Wiesbaden - Die CDU hat erneut den Chefsessel im Rathaus einer deutschen Großstadt verloren. Bei der Oberbürgermeisterwahl in Wiesbaden setzte sich überraschend der SPD-Herausforderer Sven Gerich durch. Der 38-Jährige kam in der Stichwahl am Sonntag auf 50,8 Prozent der Stimmen. Amtsinhaber Helmut Müller erreichte nach dem vorläufigen Endergebnis 49,2 Prozent.

Der 60-jährige CDU-Mann hatte nach dem ersten Wahlgang noch klar vorne gelegen. Die Wahlbeteiligung lag nach offiziellen Angaben bei 34,1 Prozent und damit höher als im ersten Wahlgang (33,6 Prozent).
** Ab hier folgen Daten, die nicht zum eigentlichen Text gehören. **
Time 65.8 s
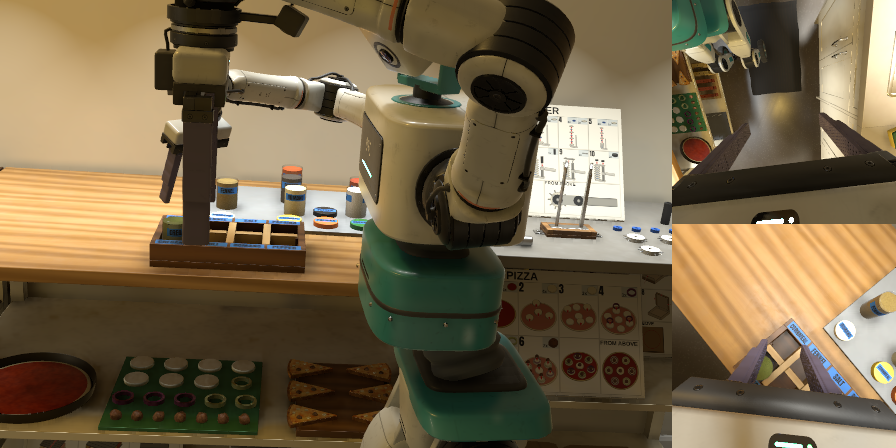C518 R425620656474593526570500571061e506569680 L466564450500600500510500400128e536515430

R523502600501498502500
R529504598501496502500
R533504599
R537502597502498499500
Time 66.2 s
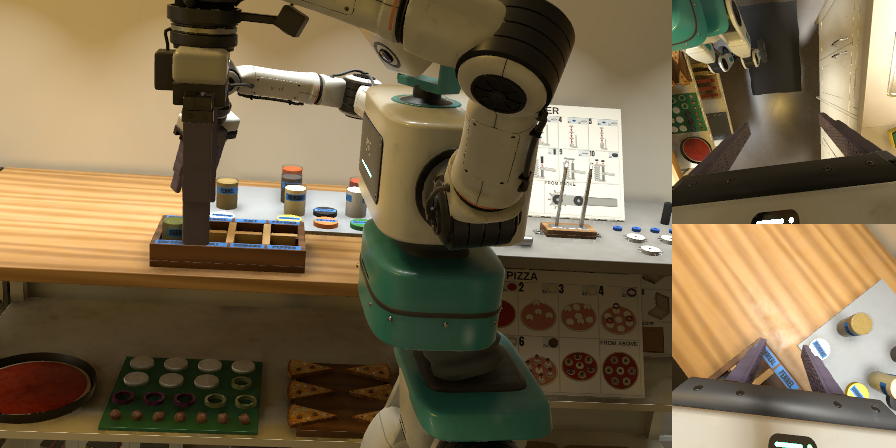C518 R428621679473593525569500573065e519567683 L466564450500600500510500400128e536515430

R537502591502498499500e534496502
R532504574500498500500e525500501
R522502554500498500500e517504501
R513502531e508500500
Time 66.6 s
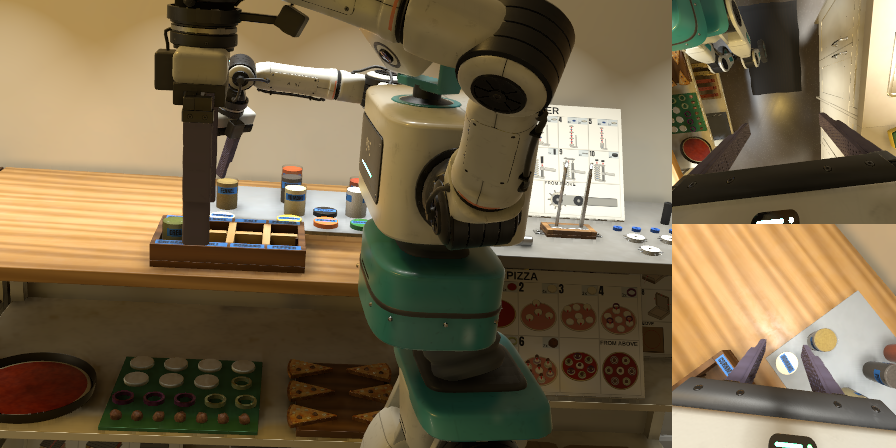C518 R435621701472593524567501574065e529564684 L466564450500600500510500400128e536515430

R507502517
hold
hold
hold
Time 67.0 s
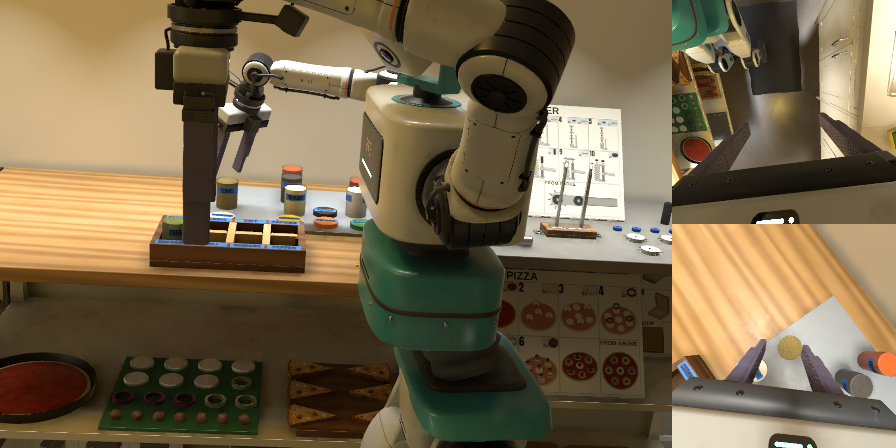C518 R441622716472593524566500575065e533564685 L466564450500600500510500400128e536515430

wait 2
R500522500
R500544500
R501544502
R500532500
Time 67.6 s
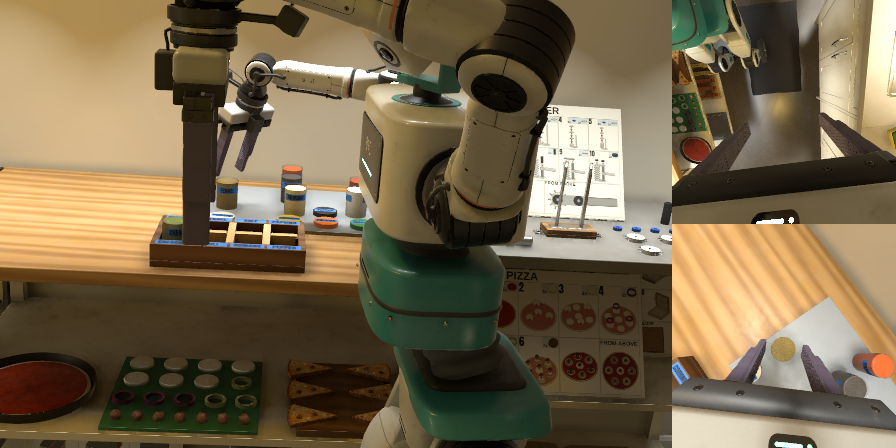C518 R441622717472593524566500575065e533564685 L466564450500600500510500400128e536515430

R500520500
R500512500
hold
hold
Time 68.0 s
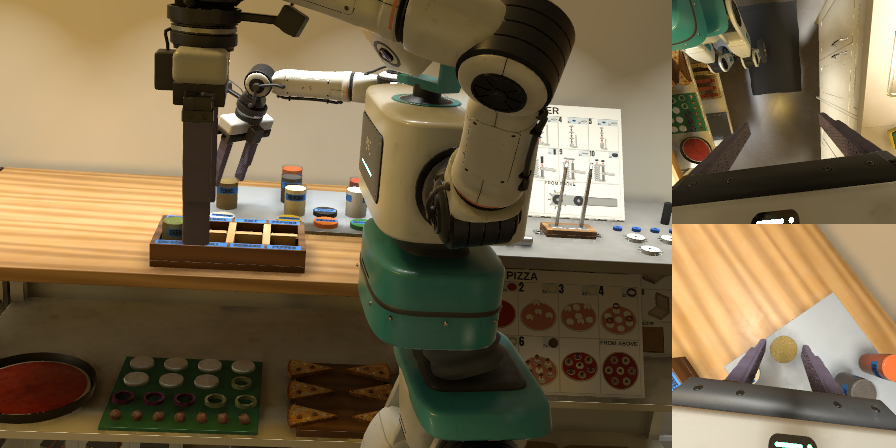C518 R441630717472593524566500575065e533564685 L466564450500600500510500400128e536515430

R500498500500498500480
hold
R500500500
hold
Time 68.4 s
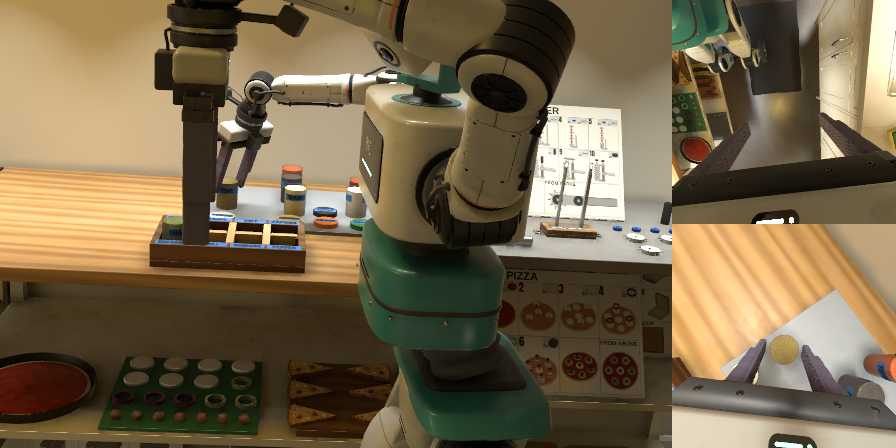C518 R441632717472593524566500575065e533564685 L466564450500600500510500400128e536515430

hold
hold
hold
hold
Gerich schien vom Sieg über den Favoriten Müller selbst überrascht. "Ich habe knapp eher in die andere Richtung getippt", sagte er.

Mit dem jungen und offen homosexuellen Gerich wird sich das konservative Image der hessischen Landeshauptstadt Wiesbaden ändern. Der gelernte Drucker und SPD-Stadtverordnetenvorsitzende kündigte an, sich von seinem Vorgänger abzusetzen. "Die Stadt ist kein Konzern, die Stadt ist ein Gemeinwesen." Der 38-Jährige ist seit zehn Jahren SPD-Mitglied, er zählt zum rechten und wirtschaftsfreundlichen Flügel der Partei.

Der Wahlsieg ändert indes nichts daran, dass Wiesbaden weiter von einer großen Koalition aus CDU und SPD regiert wird.

"Das ist bitter für die Union"

Für die im Land zusammen mit der FDP regierende CDU ist dies sechs Monate vor der Landtagswahl ein herber Rückschlag. Der nach sechs Jahren ohne große politische Fehler im Amt abgewählte Müller sagte, er habe das Ergebnis nicht erwartet.

Hessens Ministerpräsident und CDU-Landeschef Volker Bouffier sagte, es gebe nichts drumherumzureden: "Das ist bitter für die Union." SPD und Grüne sprachen von einer guten Vorlage, die schwarz-gelbe Landesregierung bei der Landtagswahl am 22. September abzulösen.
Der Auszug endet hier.